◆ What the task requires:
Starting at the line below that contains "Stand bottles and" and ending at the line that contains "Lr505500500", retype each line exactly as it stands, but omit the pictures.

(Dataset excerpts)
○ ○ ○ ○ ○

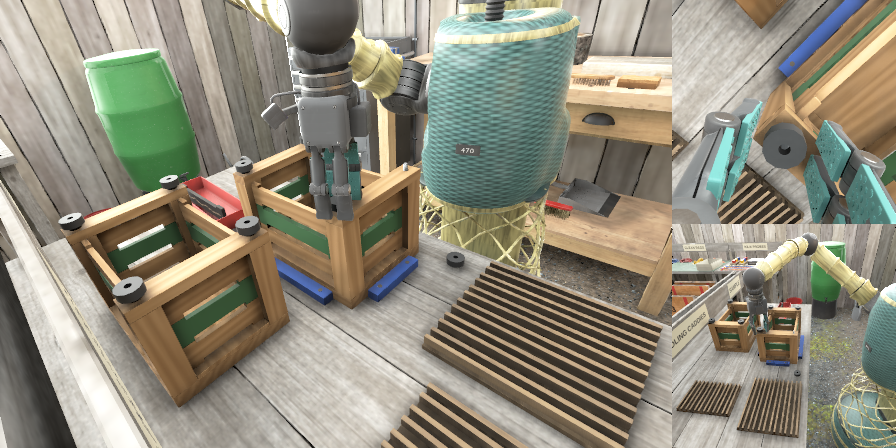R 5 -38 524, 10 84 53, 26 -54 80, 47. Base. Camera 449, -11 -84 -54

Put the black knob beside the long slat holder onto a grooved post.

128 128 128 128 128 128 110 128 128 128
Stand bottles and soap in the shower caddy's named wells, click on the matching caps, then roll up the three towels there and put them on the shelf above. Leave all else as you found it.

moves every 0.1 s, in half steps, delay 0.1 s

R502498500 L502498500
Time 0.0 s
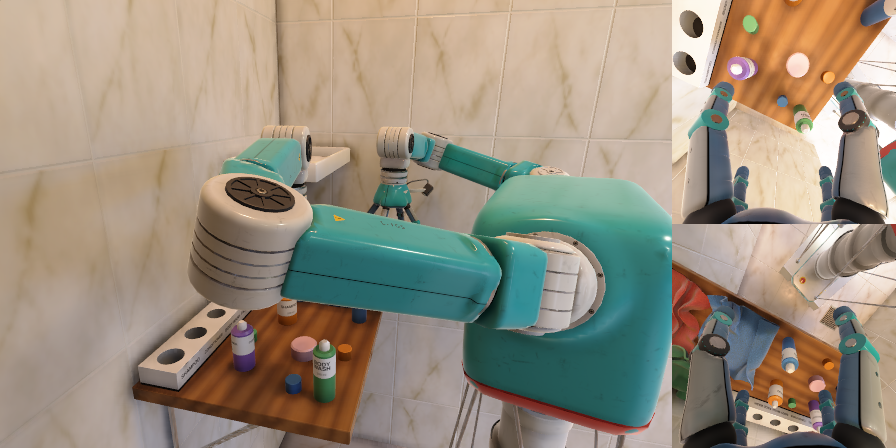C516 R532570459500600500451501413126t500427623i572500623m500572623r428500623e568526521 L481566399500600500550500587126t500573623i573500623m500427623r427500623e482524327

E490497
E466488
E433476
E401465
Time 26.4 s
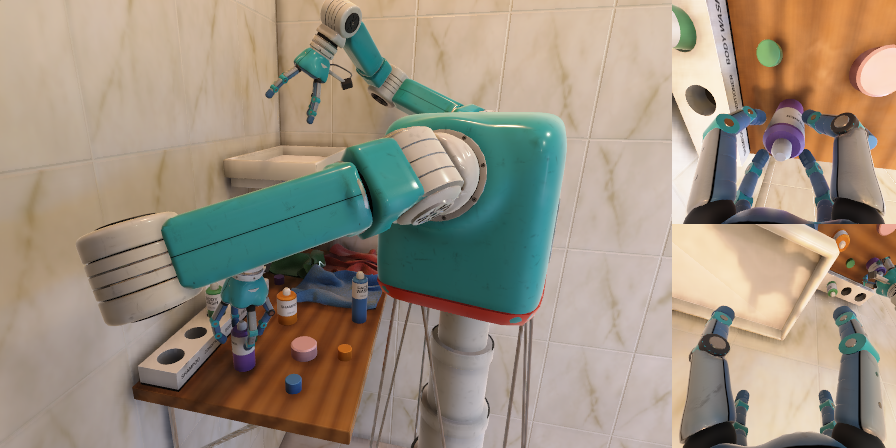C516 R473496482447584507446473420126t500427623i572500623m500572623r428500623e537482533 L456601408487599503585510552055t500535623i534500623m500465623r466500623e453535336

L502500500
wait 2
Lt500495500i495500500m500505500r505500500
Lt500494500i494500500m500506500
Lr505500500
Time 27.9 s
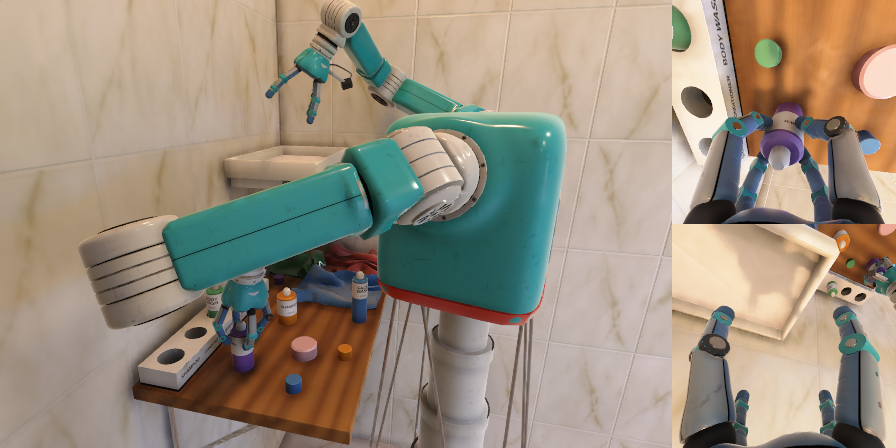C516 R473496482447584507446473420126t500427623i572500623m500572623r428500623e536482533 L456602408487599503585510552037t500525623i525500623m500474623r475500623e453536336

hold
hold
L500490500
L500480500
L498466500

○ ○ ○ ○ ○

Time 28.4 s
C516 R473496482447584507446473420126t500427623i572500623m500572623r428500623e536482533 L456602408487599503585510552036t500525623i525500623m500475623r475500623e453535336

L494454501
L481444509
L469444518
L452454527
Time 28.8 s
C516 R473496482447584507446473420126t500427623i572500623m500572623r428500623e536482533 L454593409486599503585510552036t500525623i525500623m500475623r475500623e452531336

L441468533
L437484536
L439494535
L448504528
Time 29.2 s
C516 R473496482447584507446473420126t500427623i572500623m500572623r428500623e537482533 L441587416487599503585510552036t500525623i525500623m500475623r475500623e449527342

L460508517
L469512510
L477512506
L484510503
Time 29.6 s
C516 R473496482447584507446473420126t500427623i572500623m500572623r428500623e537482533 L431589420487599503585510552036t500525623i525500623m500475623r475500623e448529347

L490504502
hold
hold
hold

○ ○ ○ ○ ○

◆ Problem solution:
Stand bottles and soap in the shower caddy's named wells, click on the matching caps, then roll up the three towels there and put them on the shelf above. Leave all else as you found it.

moves every 0.1 s, in half steps, delay 0.1 s

R502498500 L502498500
Time 0.0 s
C516 R532570459500600500451501413126t500427623i572500623m500572623r428500623e568526521 L481566399500600500550500587126t500573623i573500623m500427623r427500623e482524327

E490497
E466488
E433476
E401465
Time 26.4 s
C516 R473496482447584507446473420126t500427623i572500623m500572623r428500623e537482533 L456601408487599503585510552055t500535623i534500623m500465623r466500623e453535336

L502500500
wait 2
Lt500495500i495500500m500505500r505500500
Lt500494500i494500500m500506500
Lr505500500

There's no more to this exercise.